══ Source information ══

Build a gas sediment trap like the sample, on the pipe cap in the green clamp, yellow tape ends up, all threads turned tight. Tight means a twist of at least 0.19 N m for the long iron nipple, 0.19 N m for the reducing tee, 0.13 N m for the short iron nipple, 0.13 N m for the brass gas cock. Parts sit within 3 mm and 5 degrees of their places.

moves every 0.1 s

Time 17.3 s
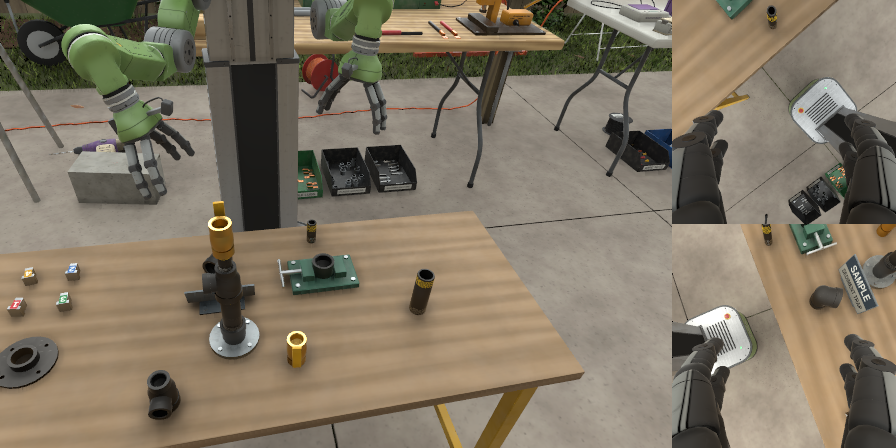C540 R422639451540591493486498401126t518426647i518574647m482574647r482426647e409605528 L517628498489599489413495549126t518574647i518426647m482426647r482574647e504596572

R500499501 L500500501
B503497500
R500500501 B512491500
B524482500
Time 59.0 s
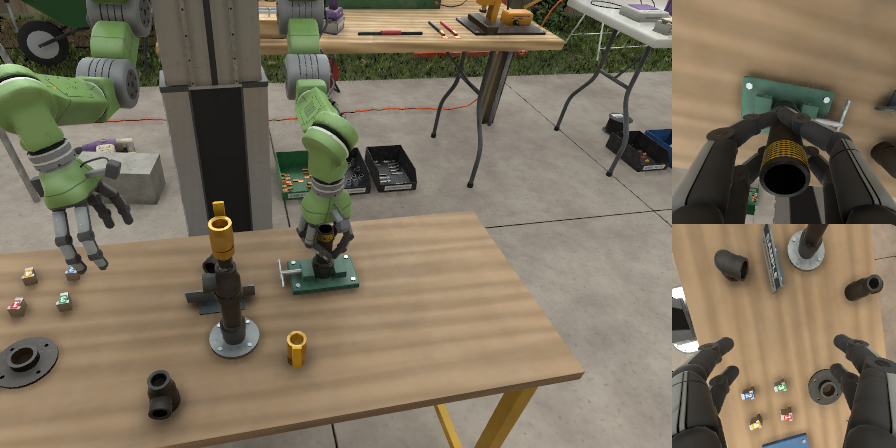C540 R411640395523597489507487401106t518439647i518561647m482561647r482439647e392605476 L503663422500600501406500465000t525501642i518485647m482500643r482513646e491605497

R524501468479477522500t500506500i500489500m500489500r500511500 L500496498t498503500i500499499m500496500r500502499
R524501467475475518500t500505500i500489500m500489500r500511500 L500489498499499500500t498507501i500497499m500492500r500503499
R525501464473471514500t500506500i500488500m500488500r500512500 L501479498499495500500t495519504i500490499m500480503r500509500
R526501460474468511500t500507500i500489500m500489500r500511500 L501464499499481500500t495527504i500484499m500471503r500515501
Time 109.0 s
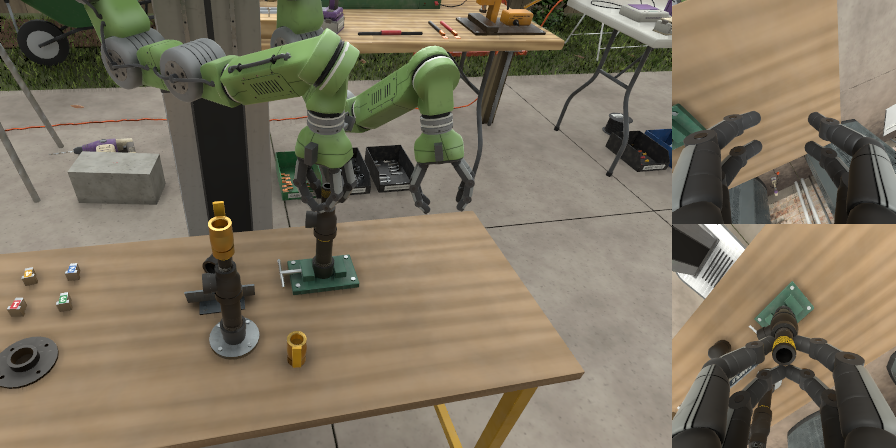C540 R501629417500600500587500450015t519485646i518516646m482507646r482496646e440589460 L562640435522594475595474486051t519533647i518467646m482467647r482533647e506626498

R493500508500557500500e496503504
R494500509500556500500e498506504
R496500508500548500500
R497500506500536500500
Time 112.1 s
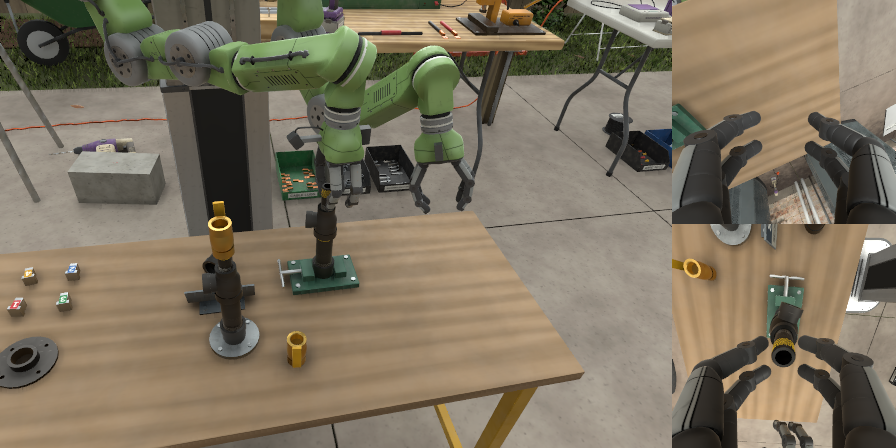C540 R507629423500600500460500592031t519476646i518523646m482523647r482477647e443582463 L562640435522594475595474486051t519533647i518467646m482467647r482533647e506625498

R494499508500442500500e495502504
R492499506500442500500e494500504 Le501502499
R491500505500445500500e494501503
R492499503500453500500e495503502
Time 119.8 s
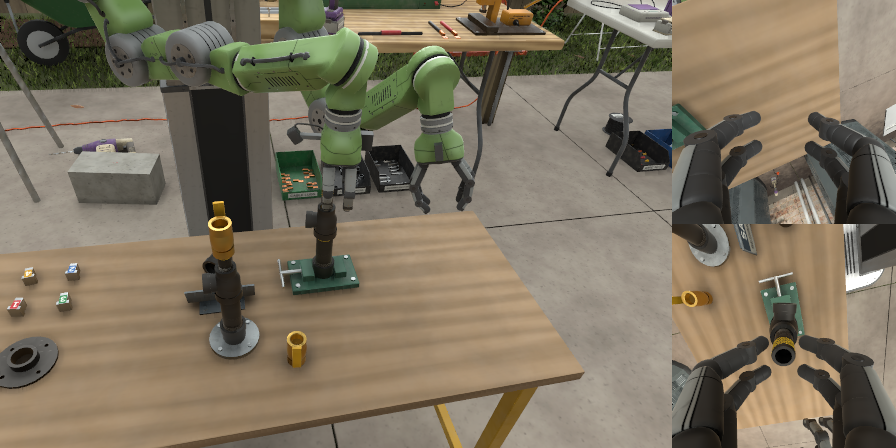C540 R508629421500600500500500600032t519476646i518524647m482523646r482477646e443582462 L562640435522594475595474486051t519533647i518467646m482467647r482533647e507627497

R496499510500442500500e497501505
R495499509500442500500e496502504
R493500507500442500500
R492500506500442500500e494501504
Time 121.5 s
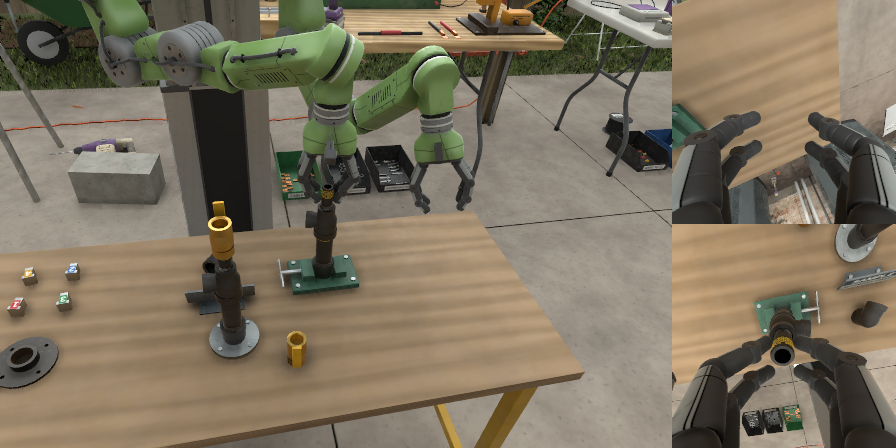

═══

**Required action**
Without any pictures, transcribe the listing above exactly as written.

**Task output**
Build a gas sediment trap like the sample, on the pipe cap in the green clamp, yellow tape ends up, all threads turned tight. Tight means a twist of at least 0.19 N m for the long iron nipple, 0.19 N m for the reducing tee, 0.13 N m for the short iron nipple, 0.13 N m for the brass gas cock. Parts sit within 3 mm and 5 degrees of their places.

moves every 0.1 s

Time 17.3 s
C540 R422639451540591493486498401126t518426647i518574647m482574647r482426647e409605528 L517628498489599489413495549126t518574647i518426647m482426647r482574647e504596572

R500499501 L500500501
B503497500
R500500501 B512491500
B524482500
Time 59.0 s
C540 R411640395523597489507487401106t518439647i518561647m482561647r482439647e392605476 L503663422500600501406500465000t525501642i518485647m482500643r482513646e491605497

R524501468479477522500t500506500i500489500m500489500r500511500 L500496498t498503500i500499499m500496500r500502499
R524501467475475518500t500505500i500489500m500489500r500511500 L500489498499499500500t498507501i500497499m500492500r500503499
R525501464473471514500t500506500i500488500m500488500r500512500 L501479498499495500500t495519504i500490499m500480503r500509500
R526501460474468511500t500507500i500489500m500489500r500511500 L501464499499481500500t495527504i500484499m500471503r500515501
Time 109.0 s
C540 R501629417500600500587500450015t519485646i518516646m482507646r482496646e440589460 L562640435522594475595474486051t519533647i518467646m482467647r482533647e506626498

R493500508500557500500e496503504
R494500509500556500500e498506504
R496500508500548500500
R497500506500536500500
Time 112.1 s
C540 R507629423500600500460500592031t519476646i518523646m482523647r482477647e443582463 L562640435522594475595474486051t519533647i518467646m482467647r482533647e506625498

R494499508500442500500e495502504
R492499506500442500500e494500504 Le501502499
R491500505500445500500e494501503
R492499503500453500500e495503502
Time 119.8 s
C540 R508629421500600500500500600032t519476646i518524647m482523646r482477646e443582462 L562640435522594475595474486051t519533647i518467646m482467647r482533647e507627497

R496499510500442500500e497501505
R495499509500442500500e496502504
R493500507500442500500
R492500506500442500500e494501504
Time 121.5 s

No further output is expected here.